Libraries now have great problems in allocating limited resources between getting subscriptions to print journals or licensing electronic resources. Licenses have to be negotiated.
The library models are changing from just-in-case, to just-in-time, to even just-for-you, with great economic effects
Libraries and many other institutions are also becoming digital publishers.
Publishers are changing from model of print-and-distribute to distribute-and-print. But how to charge & not go broke?
After all is said and done technologically, digital libraries exist in a social context and serve a social role and are supported by society. Thus, a whole array of various issues, grouped here as social issues, arise. These include listed in the slide, but also a number of policy and political issues, addressed by legal and policy decisions.
Concerns with these issues has to be incorporated, sooner or later, in R&D on digital libraries. These are even separate & large areas of R&D.
R&D in digital libraries provides a number of various opportunities to many other institutions - universities, national and regional libraries, information services, information businesses, publishers, international agencies, software providers, and the like. The range is large. And there are examples of many of those already involved in many countries, and in international efforts.

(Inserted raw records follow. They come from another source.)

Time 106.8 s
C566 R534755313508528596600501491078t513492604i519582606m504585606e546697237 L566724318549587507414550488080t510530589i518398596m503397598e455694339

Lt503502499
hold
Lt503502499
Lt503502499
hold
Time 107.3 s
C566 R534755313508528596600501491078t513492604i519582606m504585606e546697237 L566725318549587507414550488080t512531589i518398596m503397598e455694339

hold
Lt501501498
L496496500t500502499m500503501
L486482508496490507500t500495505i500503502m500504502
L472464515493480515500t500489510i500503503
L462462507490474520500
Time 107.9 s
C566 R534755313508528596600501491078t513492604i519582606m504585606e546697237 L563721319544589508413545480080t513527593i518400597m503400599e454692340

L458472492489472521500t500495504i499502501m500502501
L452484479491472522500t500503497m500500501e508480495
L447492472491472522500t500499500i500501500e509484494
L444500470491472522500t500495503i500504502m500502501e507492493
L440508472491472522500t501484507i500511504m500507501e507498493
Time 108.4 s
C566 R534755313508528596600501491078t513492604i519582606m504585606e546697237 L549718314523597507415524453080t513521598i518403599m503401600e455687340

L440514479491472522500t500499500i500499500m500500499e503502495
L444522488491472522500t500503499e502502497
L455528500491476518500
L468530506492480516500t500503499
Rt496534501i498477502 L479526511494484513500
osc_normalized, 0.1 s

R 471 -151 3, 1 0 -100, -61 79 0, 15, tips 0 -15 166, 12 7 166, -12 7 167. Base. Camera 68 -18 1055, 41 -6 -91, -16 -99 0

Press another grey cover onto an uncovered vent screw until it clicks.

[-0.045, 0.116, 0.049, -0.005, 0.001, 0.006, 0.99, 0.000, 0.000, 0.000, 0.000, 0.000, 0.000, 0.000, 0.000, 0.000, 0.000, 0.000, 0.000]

The list of opportunities for projects on the two slides is not an exhaustive list. It provides examples of efforts. Moreover, these opportunities can be combined in a number of ways to build more comprehensive projects and approaches.
On the last opportunity (outsourcing): a number of commercial companies went into business providing services for various aspects of digital libraries. A typical example, are companies that offer facilities and service to digitize a collection at a given price per page, image etc.
There are other companies that provide server and storage facilities and services for digital libraries of universities, companies etc.
There are also companies that provide integrated software for digital libraries. Thus, digital libraries have also created a very lively commercial market.
This provides an opportunity for libraries to shop around and avoid own development of necessary infrastructure & related services.
Web examples of such services are provided in a previous slide.
With apologies to Gerges Clemenceau who said: “ War is…
Let me paraphrase in the context of digital libraries:
“Digital libraries are…”
In particular, digital libraries are much, much more than computer science, even though computer science work is critical for infrastructure.
Why? Impact will be profound and far reaching.
Thus, it is not surprising that they caused a lot of interest in many countries and internationally.
But in a very fundamental way, digital libraries are also redefining the meaning of libraries, in terms of their services, access, collections, and role. Among others, a big questions are: where do the physical and the digital library meet? How do they complement each other? Who is the new professional librarian in the world of digital libraries? Who will educate such librarians?
One of the great & challenging things about digital libraries is that they are ready made for cooperative interdisciplinary ventures.
As a matter of fact, they have to be interdisciplinary ventures - otherwise they fail.
Digital libraries provide opportunity for both big & small institutions.
Will libraries as we no them disappear? Are they obsolete? Not at all. But they will change.
Eventually, wanting or not, every library will have to address in some way or another digital aspects. So might as well be active and participate, rather than passive & just take it in.
As the ancient Chinese curse said: “May you live in interesting times. “
These are interesting times for libraries of all kinds.